In order to be ‘weird’ and to try and sound ‘alien-like’ Da Messenger took to applying a very strong vocal distortion that made him sound like he was underwater while shaking a plastic microphone. Basically, it was the most annoying thing I could imagine Da Messenger doing apart from sounding constipated for an entire album and over dubbing his voice, but never managing to match the primary vocal (and yes, some artists made millions doing that nonsense). Thankfully, Da Messenger didn’t do that. Instead, he tried, with good intention, to be creative and different. Well, sometimes good intentions do not equate to good results.

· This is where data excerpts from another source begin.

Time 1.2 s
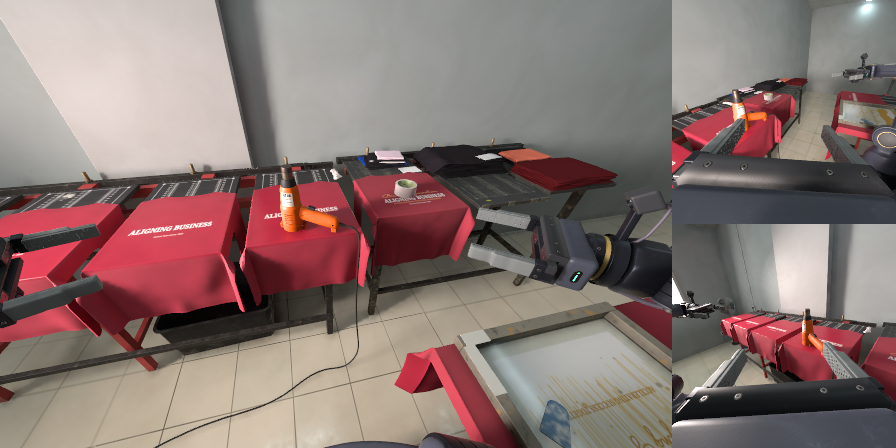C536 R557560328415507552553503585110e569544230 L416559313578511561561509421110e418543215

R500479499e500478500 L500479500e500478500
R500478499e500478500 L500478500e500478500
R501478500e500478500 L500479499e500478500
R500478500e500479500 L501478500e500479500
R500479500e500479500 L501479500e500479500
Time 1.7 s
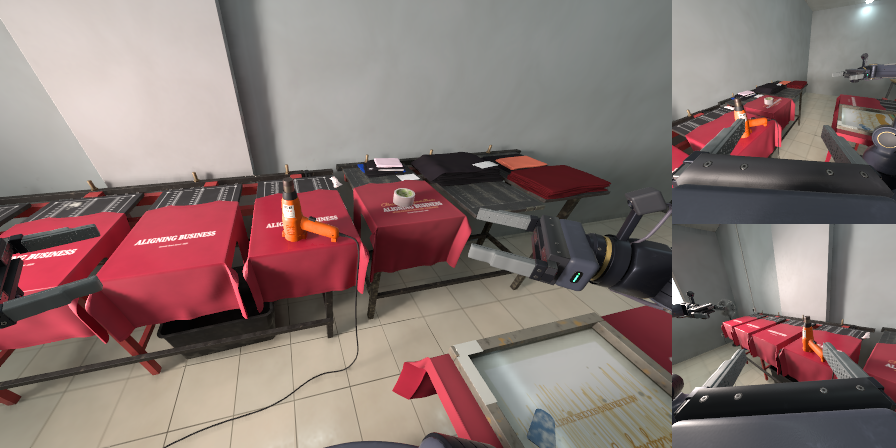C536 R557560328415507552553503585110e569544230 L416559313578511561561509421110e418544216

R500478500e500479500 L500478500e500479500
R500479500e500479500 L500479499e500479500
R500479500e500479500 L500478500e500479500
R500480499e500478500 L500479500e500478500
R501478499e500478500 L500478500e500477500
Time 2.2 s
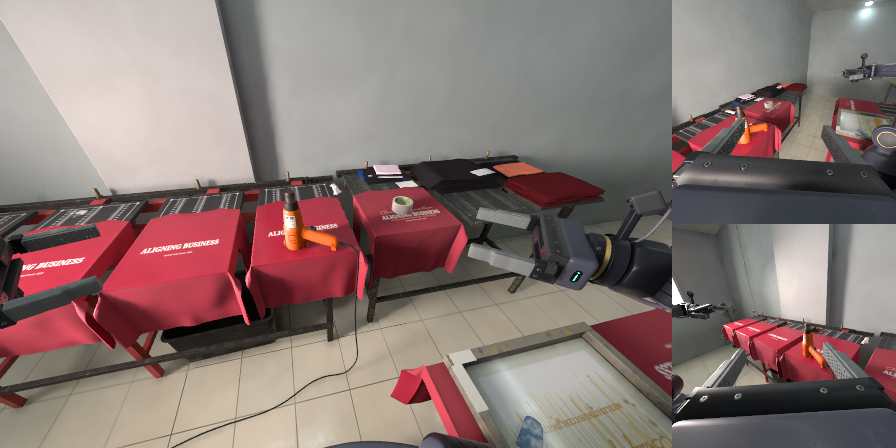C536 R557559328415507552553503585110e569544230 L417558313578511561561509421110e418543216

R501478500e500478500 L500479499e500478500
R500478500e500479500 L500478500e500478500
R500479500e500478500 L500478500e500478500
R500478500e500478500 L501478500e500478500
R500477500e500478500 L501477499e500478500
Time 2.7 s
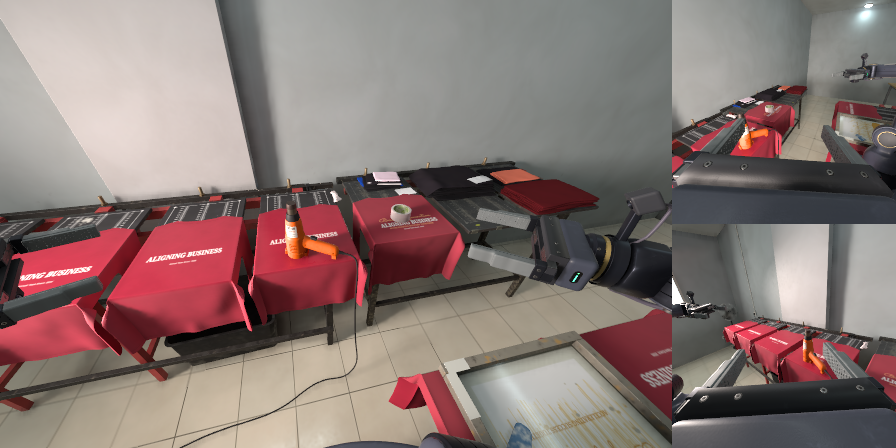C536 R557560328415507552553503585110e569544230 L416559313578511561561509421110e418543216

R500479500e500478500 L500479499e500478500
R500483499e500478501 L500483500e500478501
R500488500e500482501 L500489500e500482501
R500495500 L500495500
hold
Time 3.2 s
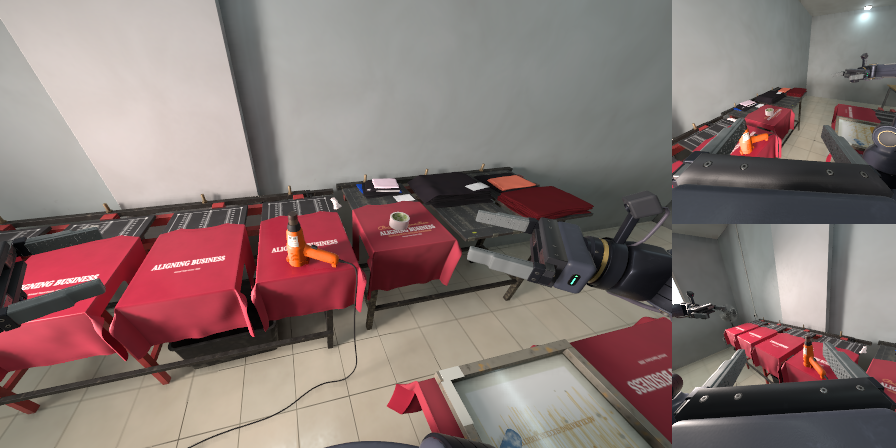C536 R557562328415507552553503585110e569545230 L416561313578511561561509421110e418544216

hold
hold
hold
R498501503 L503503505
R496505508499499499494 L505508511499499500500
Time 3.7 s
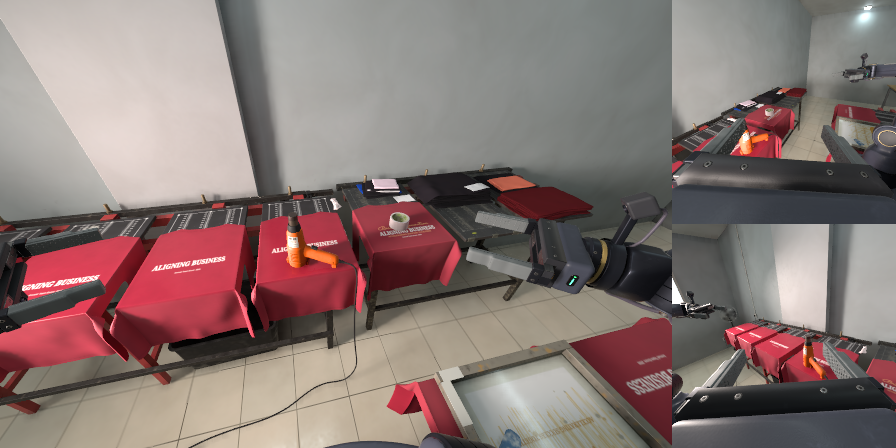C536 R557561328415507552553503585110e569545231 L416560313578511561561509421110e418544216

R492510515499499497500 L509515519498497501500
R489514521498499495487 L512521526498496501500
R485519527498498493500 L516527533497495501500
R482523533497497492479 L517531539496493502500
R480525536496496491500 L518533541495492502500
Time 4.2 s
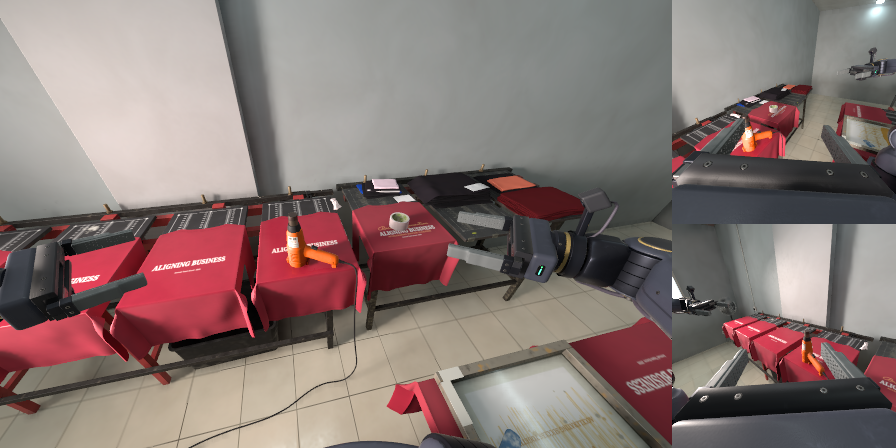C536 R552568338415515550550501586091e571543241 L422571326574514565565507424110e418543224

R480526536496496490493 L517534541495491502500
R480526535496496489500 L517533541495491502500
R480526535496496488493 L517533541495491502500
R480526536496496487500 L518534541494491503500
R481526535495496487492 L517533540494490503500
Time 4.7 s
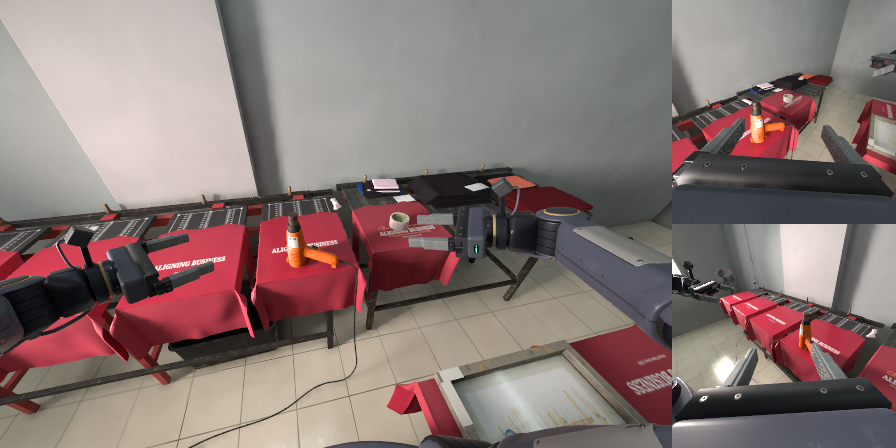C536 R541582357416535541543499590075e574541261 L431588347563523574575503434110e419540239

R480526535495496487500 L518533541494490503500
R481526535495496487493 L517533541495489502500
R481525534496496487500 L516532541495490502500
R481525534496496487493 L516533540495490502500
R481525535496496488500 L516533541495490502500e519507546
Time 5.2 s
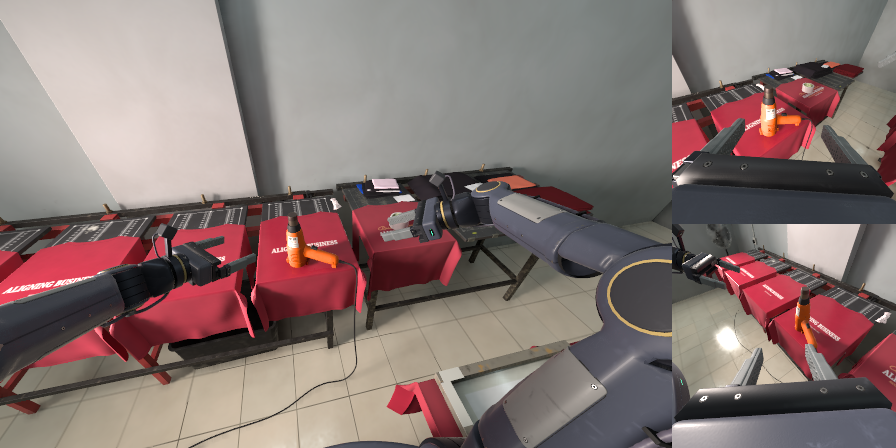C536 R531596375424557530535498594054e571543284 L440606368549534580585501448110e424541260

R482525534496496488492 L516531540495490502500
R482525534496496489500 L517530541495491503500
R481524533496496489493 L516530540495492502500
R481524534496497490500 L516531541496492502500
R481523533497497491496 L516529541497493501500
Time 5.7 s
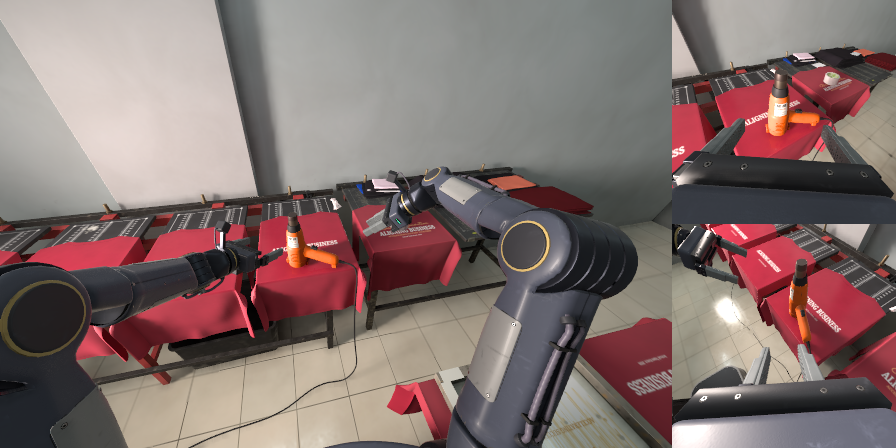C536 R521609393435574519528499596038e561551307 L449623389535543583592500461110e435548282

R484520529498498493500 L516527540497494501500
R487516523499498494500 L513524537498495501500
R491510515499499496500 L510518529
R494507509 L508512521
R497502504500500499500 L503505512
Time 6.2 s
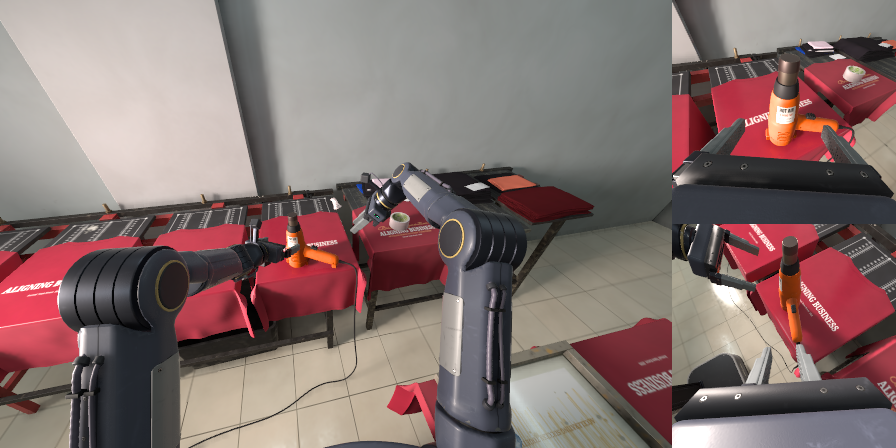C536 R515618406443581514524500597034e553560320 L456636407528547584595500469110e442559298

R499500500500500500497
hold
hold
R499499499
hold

Now, if that was all that I had heard then I would have chalked up Alien and Da Messenger as a total bust. But I’m not allowed to do that, nor is it in my nature to do so without more scrutiny. And that’s where things change and begin to improve. Let me assure you right now, this is not an “Underwater Rhymes” album. Even “Weirdo” didn’t turn out to be that bad if I skipped the hooks, which is the only place where the horrid effects occur. What I came to find was a decent southern/west coast styled gospel rap album with a strong biblical/Christ centered focus.
But it’s not all good news. “New Day” had its own production annoyances. There is a single, cheap sounding, keyboard sound monotonously repeated throughout the whole track and even is the feature, focused, sound for the track, as evidenced by its solo credits at the top and bottom of the track and is the only sound that never breaks. AHHHH! It made me feel like someone was trying to drive me crazy by locking me in a white padded room with no windows and only the steady sound of a water drop from a leaky faucet on tin. I hope to never hear that production decision replicated again.
After a while the album kind of lagged and didn’t really seem to offer much musically. When concentrating on the message, which seemed surprisingly difficult, there was certainly a steady stream of quality material, but it required far too much concentration. Maybe that was because more and more Da Messenger sounded like E-40 to me, who happens to have one of the most annoying voices, deliveries and styles that I have ever heard. I’m not saying that Da Messenger is that bad, but many of his vocal inflections were far too reminiscent of E-40 and that immediately shut me off.
Equally, the beats lacked any real ingenuity and were just much of the same that I’ve heard for the last several years out of the southern mainstream. It was tired a long time ago. I need something other than a cookie cutter beat which casts its locks solely upon a typical 808 kick and the same high hat/snare sounds that had appeared in better form back on Trip Lee’s “20/20” in 2008 and DJ Morph’s “International” in 2008. Let me repeat that… 2008!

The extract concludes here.